Church and Thinking

Aaron (12:19:38 AM): midnight message =)

I think that’s a good enough introduction. Today I woke up to go to church, it being Sunday. Though the message I’m sure was good, I must admit to falling nearly asleep, such that I don’t remember much of what was said. I do feel better for having heard it, though it’s probably hiding somewhere in my subconscious. Sunday school was interesting. Supposedly we were to talk about the stories of our lives, which is strangely relevant because I’m currently writing the story of a character’s life in a book that I read for Core 102 (for my writing class). Hopefully I’ll be able to pull off an intriguing “interpretive lens,” as we’re supposed to do.

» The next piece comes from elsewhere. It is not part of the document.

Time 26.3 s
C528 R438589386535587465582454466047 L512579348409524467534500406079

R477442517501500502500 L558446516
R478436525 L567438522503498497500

Anyway, I saw my life plotted on a piece of paper in front of me and it looked strange just sitting there. I think what was particularly striking was not the final product, but how it got there. Because I didn’t fill it in chronologically. I went nearly reverse chronologically, but there were things I couldn’t remember until they were connected with other things. For example, I can’t remember friends until I connect them with how they came friends. Friends from school were written after writing down the school. I guess it’s reflective of the way that there are entirely separate regions of my life, in terms of time, that really don’t flow into each other. They have to be connected in their own unique way. Unfortunately I’ll have to think about this more before I can tell you what that actually means in terms of concrete words.

Speaking of thinking, I realize that I spent most of my time today doing just that. Thinking. I mark it down to thinking, but I really hope I’m actually accomplishing something. It takes a lot for me to sort out thoughts. And I really can’t form them into words. I like to think that my thoughts are just too complex. Yet I can’t remember simple facts. I mark that down to bad memory. And while I’d like to improve it, the only aspect of life in which it bothers me is remembering people’s names. Oh, and school of course (where studying is about memorization). I think that, on the other hand, I can easily grasp concepts and thus understand fundamentally how things work. And that matters much more to me than memorizing facts.

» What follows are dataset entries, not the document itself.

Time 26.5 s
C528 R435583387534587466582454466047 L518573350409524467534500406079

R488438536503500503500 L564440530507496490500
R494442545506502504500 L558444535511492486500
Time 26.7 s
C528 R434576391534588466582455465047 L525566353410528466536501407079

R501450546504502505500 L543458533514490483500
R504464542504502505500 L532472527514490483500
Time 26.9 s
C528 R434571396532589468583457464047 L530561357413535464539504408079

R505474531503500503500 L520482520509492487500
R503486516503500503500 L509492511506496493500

2 Responses to “Church and Thinking”

  1. Michael says:

    There was an interesting article in the Sunday LA Times written by a guy who eventually married a Japanese girl whose parents lived through WWII with mom in the American Japanese internment camps and dad was a veteran in the much decorated US-Japanese regiments in Germany.

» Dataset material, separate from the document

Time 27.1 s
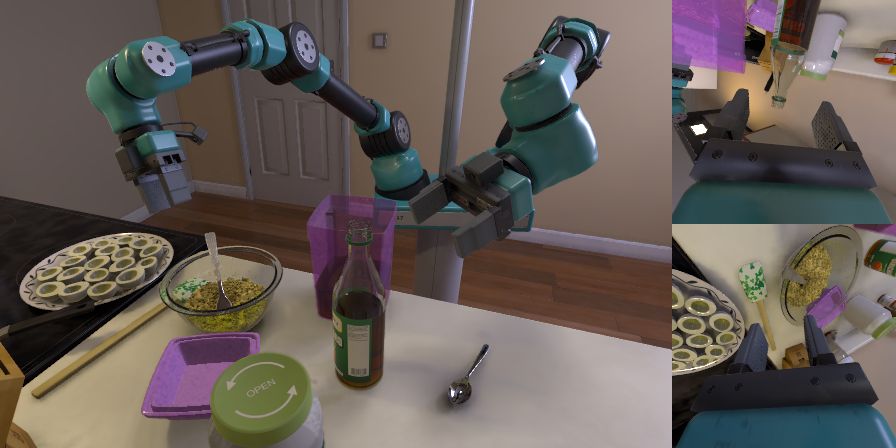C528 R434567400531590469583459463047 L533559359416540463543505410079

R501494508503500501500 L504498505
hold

    The parents and others of that era rarely spoke of their experiences. Tthat silence resulted in many forgotten memories, like a rusty pump, and fragments would burst forth as connections were made.

    This was the anti-thesis of the Jewish experience (writer seemed to be Jewish descent) where every adventure under German oppression was recounted in an oral history that the whole family knew and recounted every detail.

    The interesting consequence for the japanese daugther was that the kids never really knew or felt the anguish of the parents and they led normal lives, fully integrated into American culture.

    The Jewish writer felt that the remembrance of past wrongs in his family results in sense of urgency to overcome the victim mentality and had strong impact on their personal identities as a Jew.

    What we remember and how we choose to remember it affects who we are. Its a choice as to how much effort we make to remember.